Кое-что она, все-таки, поправила: весело ли на душе, хмуро ли, хозяйство священное дело, о своих чувствах думать не приходится.
Отец весело раздевался в прихожей. Насвистывая, прошел умыть руки в умывальную, отклеил ледяшку с уса: мороз порядочный. Потом расчесал боковой пробор, пригладил волосы щеткою, явился в столовую.
Мать, в накидке, как бы слегка озябнув, садилась уже на свое место.
– Меню? – спросил отец. И налил рюмку водки. Он, когда бывал в духе, всегда спрашивал меню, «чтобы знать наперед, чему сколько оставить места». Но мать как раз этого слова и не любила. В нем было для нее что-то ресторанное.
Отлично зная, что сегодня рассольник и на второе баранина, она ответила независимо:
– Вот сам увидишь. Отец заедал водку огурцом.
– Для того и спрашиваю, чтобы услышать, а не увидеть.
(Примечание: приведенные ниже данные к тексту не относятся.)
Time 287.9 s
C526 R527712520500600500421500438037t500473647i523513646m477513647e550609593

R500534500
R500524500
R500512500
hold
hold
Мать ничего не ответила, позвонила Ипатычу. Через минуту внес он дымящийся рассольник. Отец выпил вторую рюмку и сказал, что опять ему придется ехать в Илев, дня на три: приезжает из Петербурга Ганешин с членом правления.
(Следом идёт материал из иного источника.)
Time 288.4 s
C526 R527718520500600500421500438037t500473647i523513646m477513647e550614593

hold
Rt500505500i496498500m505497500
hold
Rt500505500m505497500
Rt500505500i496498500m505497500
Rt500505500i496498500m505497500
– Дурачье петербургское, опять начнут мудрить, делать вид, что понимают что-то в заводском деле. А что они понимают? Ровно ничего!
Отец говорил будто бы иронически, но тоном бодрым. Он и действительно вовсе не прочь был съездить в Илев, выпить с Ганешиным коньяку, сыграть в винт – а может, а дамы какие приехали из Петербурга – распустить хвост, похохотать. Мать все это чувствовала. Лицо ее становилось строже.
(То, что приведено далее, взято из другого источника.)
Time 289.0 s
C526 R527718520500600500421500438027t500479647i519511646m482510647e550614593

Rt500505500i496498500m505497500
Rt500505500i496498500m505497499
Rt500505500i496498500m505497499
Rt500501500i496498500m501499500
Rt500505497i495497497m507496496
После баранины была еще размазня. Отец ел ее медленно, намасливая, приглаживая и приминая ложкой – получалось вроде геометрического тела – по правильным секторам он выгребал содержимое.
– Я получила из Москвы письма, – сказала мать. – От Глеба и Лизы.
– А-а! Ну, как, здоровы?
Отец спросил приветливо, но довольно равнодушно.
– Прочти сам.
После размазни отец налил кружку пива, надел пенсне и взял письма.
– Учится, учится. Та-ак.
Он отложил письма Глеба, взял Лизино. Некоторое время читал молча.
– Вдовы Милобенской… хозяйка милая и простая… – снял пенсне, вынул кожаный портсигарчик. Закурил папиросу и хлебнул пива.
– Вот эти милые и простые хозяйки, симпатичные вдовы и любят молоденьких студентов.
Мать строго на него взглянула.
– Что ты этим хочешь сказать?
Отец курил – пускал кольца синеватого дыма. Они плыли плавными мягкими валиками, потом таяли.
– А то и хочу сказать, что говорю. Сколько я таких случаев знал!
– Сыночка по-другому воспитывался, он…
– Твой сыночка совершенно так же устроен, как и все.
– Во-первых, он такой же твой, как и мой.
– Не сомневаюсь.
– Да, и сыночка не станет заводить романов с первой встречной женщиной. Он слишком серьезен.
– В этом возрасте все кажутся очень серьезными, а думают только об одном.
Мать стала еще холодней.
– Если судить по собственному опыту, то, конечно…
– Э-э, брат, при чем тут собственный опыт? Природа! Так человек создан. Против рожна не попрешь.
Мать сама думала почти так же. В молодости любила отца возвышенной, чистой любовью. Но возвышенная любовь – одно, жизнь другое. Долгие годы с отцом доказали это. Теперь она говорила о любви реально, полумедицински. Вглуби же, запрятанное, очень оскорбленное, сидело и прежнее.
– Разумеется, если видеть только животную природу человека…
Отец не поддержал разговора. У него был такой вид, что не стоит спорить: дело ясное, жизнь идет по своим законам, не нами установленным. И по этим вот законам он допьет свое пиво, перейдет в кабинет, где пахнет ружьями, патронташами, медвежьей шкурой у письменного стола – заляжет на турецком диване да так заснет, что просто прелесть.
Это именно и произошло. И вторую часть дня они провели по-разному. Отец, выспавшись, еще раз сходил на завод, вернулся в настроении хорошем. И весь вечер напевал песенку, которая неизменно развлекала его:
Мать тоже прилегла. Печка, которую знатно растопил Аверьян, потрескивала и бросала на пол красновато-золотистый отсвет. Мать постелила на подушке дивана чистый носовой платочек, прилегла вздремнуть – не так, как отец, но дремотою тонкой, однако отдохновительной. Нынче дремота не шла. «Конечно, одному скучно, грустно в таком городе, как Москва. А тут рядом женщина, опытная, ловкая…» Дальше шли мысли в том же роде. «Да, и не заметит, как она его затянет. Разве у него есть опыт? Он ничего еще в жизни не знает, она этим и воспользуется».